Post-postmodernism is tribalism to the extreme and with gloves off. It might just be the ultimate extension or intensification of post-modernism. It’s postmodern to the extent that it accepts the reality of difference and the reality of tribalism, “language-games,” and unique standpoints (unlike modernism, it doesn’t seek to transcend those boundaries). But it is post-postmodern in it is not chastened by epistemic humility, but hardened by certainty. In the post-postmodern mood, there may be a recognition that we don’t have the Absolute Truth, but that doesn’t make any difference, because we don’t care. It doesn’t change the way we relate to others; it doesn’t change the way we understand our place in the world. It isn’t chastened by difference and otherness, but angered by it. It isn’t motivated by peace, but by war.

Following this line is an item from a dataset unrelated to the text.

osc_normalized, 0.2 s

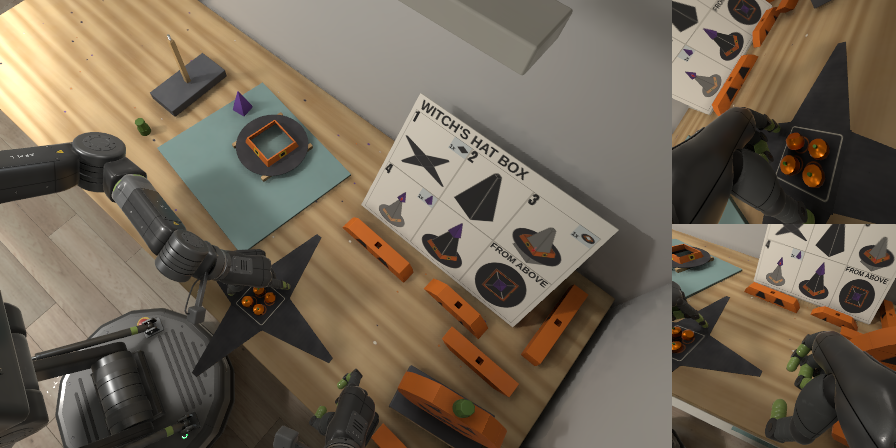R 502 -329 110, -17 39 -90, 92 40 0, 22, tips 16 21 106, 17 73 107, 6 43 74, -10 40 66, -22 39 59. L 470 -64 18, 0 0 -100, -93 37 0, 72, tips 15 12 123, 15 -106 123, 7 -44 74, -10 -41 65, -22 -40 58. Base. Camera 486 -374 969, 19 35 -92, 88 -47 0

I’m still learning my way through what this shift from postmodernism to metamodernism means and entails, but it essentially looks to me like the logical conclusion that was always warned about with postmodernism: you can’t have multiple truths, eventually someone’s “truth” prevails over against the others, which isn’t this all of the history of man? The issue now is that we have a of society of people who think and interact in this way. What emerges is anyone’s guess and still formulating to some degree.